After the following review appeared in the White Plains Times, I got an email from my friend Sharon -- I'll call her "Ms. K" -- that spurred more thinking and writing on the subject. I'm including the review, Ms. K's response, and my replies below. (Thanks, Sharon!)

Think of this intense drama about corporate shenanigans as the capper to a George Clooney trilogy about duty, ethics and professionalism. Along with Syriana and Good Night, and Good Luck, Michael Clayton is about careerism and morality. Clooney's titular protagonist is a high-powered fix-it man for a New York law firm representing a corporate client whose pesticides may be killing farmers. He's working to repair the damage done by Arthur Edens (Tom Wilkinson), a high-profile litigator who went off his meds and had a nervous breakdown (or a crisis of conscience) during a deposition. The story stays in standard conspiracy thriller territory, but what's remarkable is the way it's filmed. Writer/director Tony Gilroy keeps the camera close to all of his actors, especially Clooney and Tilda Swinton--playing a sweaty, high-powered corporate lawyer with her own reasons for tracking Edens down--and their intensely nuanced performances reward the attention. Cinematographer Robert Elswit has a dazzling eye for actors' faces, and he makes good use of the widescreen frame and the film's authentic New York locations. It's smart and spooky stuff. The only misstep is a tidy climax--it's too conventional an ending for this refreshingly bold, ethically fraught thriller.

October 27, 2007
Steve Carell and Juliette Binoche in Dan in Real Life

Dear DEEP-FOCUS.COM,

I'm a middle-aged widower with three children and a successful newspaper advice column that espouses my core ideals of wisdom, fairness, and the importance of family. Recently, while traveling on a long weekend with my extended family, I met a woman. She is the sophisticated, European type. I soon learned that this woman was already in a happy relationship with my brother (!), but it was too late. I was attracted to her, and therefore I had already begun leveraging my self-effacing charm and knack for deceit to ensure that she had feelings for me. Eventually, I manipulated her into falling in love with me and dumping my brother. But my girls now resent me, my brother wants to beat me up, and the rest of my family is treating me like a pariah. Am I a hypocrite?
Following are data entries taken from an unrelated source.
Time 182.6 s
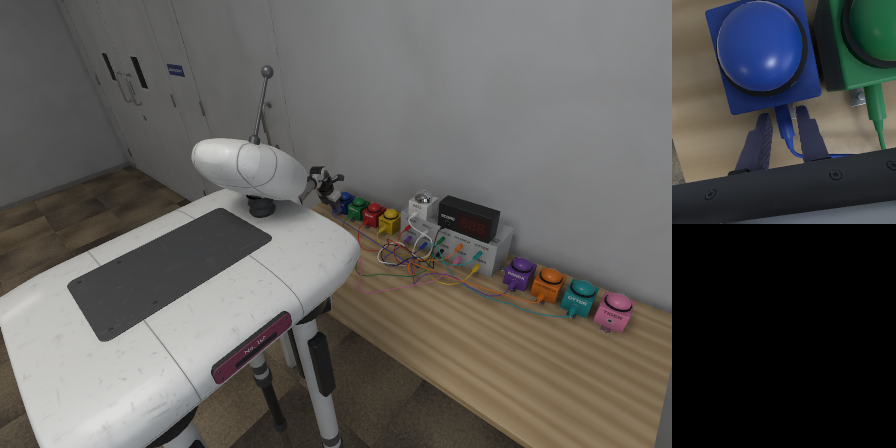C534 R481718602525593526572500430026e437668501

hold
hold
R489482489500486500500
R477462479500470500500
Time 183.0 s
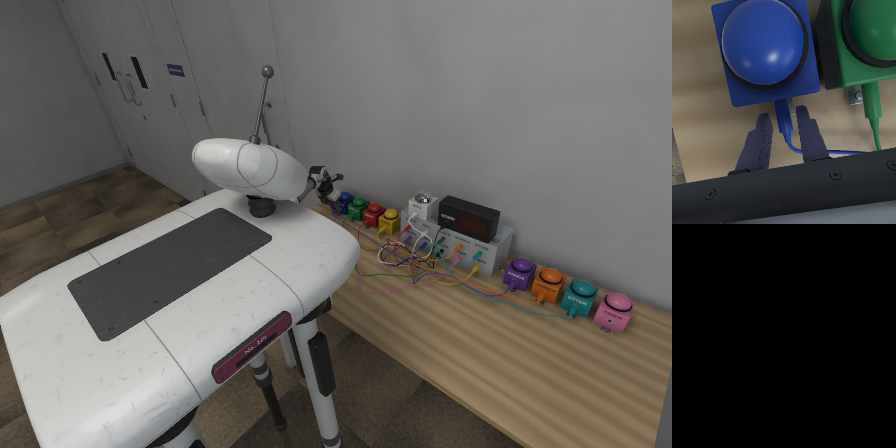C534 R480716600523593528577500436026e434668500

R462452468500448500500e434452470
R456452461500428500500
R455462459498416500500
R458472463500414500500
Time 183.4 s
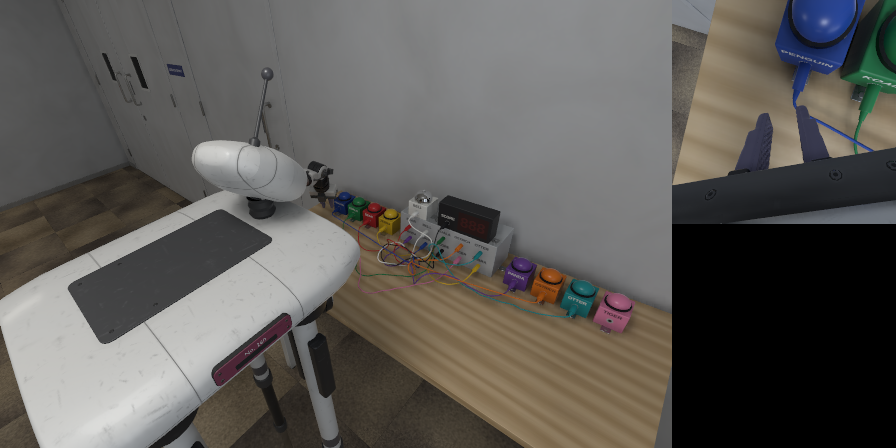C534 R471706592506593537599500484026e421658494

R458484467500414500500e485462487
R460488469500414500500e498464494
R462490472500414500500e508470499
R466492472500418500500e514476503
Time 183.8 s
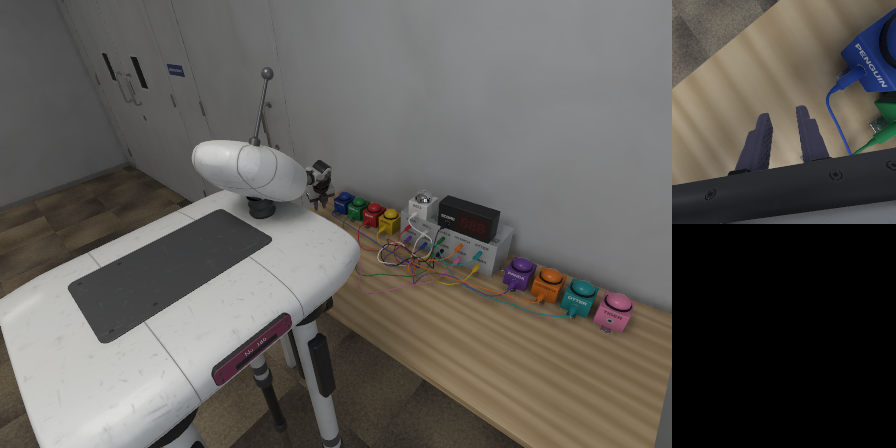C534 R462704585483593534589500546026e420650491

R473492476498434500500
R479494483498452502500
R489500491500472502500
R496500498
Sign me, Dan in Real Life.



Dan,

Not only are you a hypocrite, you're selfish, childish, and morally bankrupt -- following your bliss with carefree abandon, oblivious to the needs and emotions of your sibling, your family, and perhaps especially the poor woman whose approach toward happiness you've decisively wrecked. Grow up. Learn that the world does not revolve around you, and start setting an example for your kids. Teach yourself the important lesson that your needs do not supersede those of the other people in your life, and your fleeting sexual desires and skill at cajoling sympathy cannot be conflated with the foundation of a truly meaningful, adult relationship between equals.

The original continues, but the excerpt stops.